The overriding goal of Prime Minister Manmohan Singh’s summit with his American counterpart was to determine what position India held in the worldview of Barack Obama’s administration. The impression is that Mr Singh has been reassured. The rhetorical contrast with the American president’s recent visit to China is striking. The India-US joint statement speaks of the two countries’ common values, of a bilateral partnership that was good “for peace, stability and prosperity in Asia, and for the betterment of the world.” Mr Obama said the United States welcomed India as “a leader in Asia and around the world” and became the first US leader to publicly adopt the Indian formulation of the two being “natural allies”. When he was in Beijing, Mr Obama spoke of the US and China moving from rivalry to mere competition. The only value the two countries agreed should undergird their relations was a bland “respect for each other’s sovereignty and territorial integrity.”
Nonetheless, principles are relevant because of their ability to ease the way for tangible cooperation.

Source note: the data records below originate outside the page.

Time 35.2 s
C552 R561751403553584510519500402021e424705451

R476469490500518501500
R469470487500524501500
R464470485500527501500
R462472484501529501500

The summit lacked for path-breaking agreements, including the leftovers of the civilian nuclear agreement, and only had a set of high-sounding tie-ups in climate change and education. This partly reflects the speed with which the summit was put together: Mr Obama is the first US president to host an Indian leader in the first year of his presidency. The evidence is that the diplomatic paper trail to the summit was incomplete. Over the coming years, he will have to show that he’s prepared to go out of his way to promote the trajectory of Indian power. Mr Singh understands that the greatest US assistance lies in helping sustain the country’s economic growth, making up for India’s many deficits in education, food security and technology.
But security cannot be outside any India-US parley. India lives in a tough neighbourhood and the US is a military force in the region. Pakistan barely makes an appearance in the summit’s formal communications — a fall-out of India’s determination to dehyphenate itself from its neighbour. Yet Mr Singh was certainly relieved by Mr Obama’s promise to “finish the job” in Afghanistan. A US withdrawal would have been the stuff of nightmares for India’s security. The summit was a success in sketching a roadmap for the future of the relationship. The test will be to see how well the map can be navigated in the real world.